US dollar depreciated last week
The US Dollar Index (UUP) posted four consecutive daily declines in the previous week as trade tensions escalated between the US and its trading partners. The interesting thing, however, was that the decline in the US dollar was because of the declining bond yields rather than appreciation of other currencies. The increased positive correlation between the US dollar and the US bond yields was the key driver in the US dollar rally in recent weeks. The decline in bond yields in the previous week owing to increased trade tensions led to the decline of the US dollar for the week ending June 22. The US dollar index closed the week ending June 22 at 94.2, depreciating by 0.63%.
Speculators turned bearish on US dollar
As per the latest commitment of traders report, released on June 22 by the Chicago Futures Trading Commission, large speculators and traders have increased their bullish positions in the US dollar index. As per Reuters calculations, the net US dollar (USDU) positions moved from short $7.4 billion to long $8.6 billion. This amount is a combination of US dollar contracts against the combined contracts of the euro (FXE), the British pound (FXB), the Japanese yen (FXY), the Australian dollar (FXA), the Canadian dollar (FXC), and the Swiss franc.

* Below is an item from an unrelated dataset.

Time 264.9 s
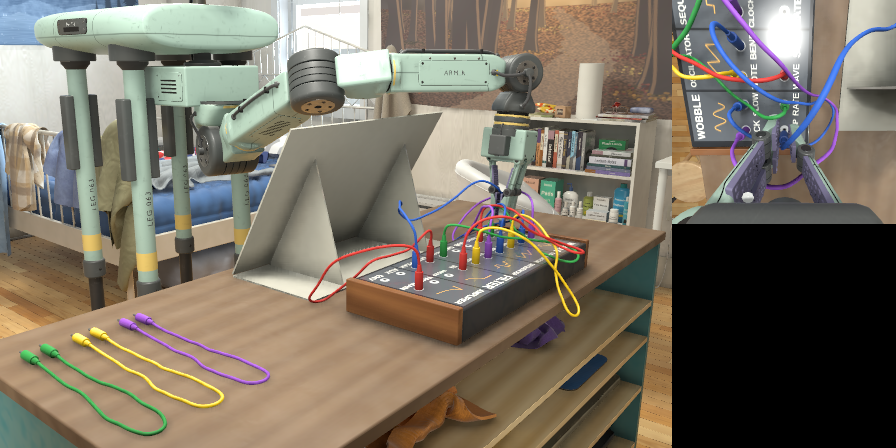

Trade tensions and bond yields to drive US dollar
The key drivers for the US dollar are US bond yields, which are impacted by tariff tensions. If markets remain under pressure, we can expect the bond yields to slide, which could have a negative impact on the US dollar. That being said, there is a lot of support for the US dollar thanks to the diverging monetary policy, which means the decline in the US dollar could be limited.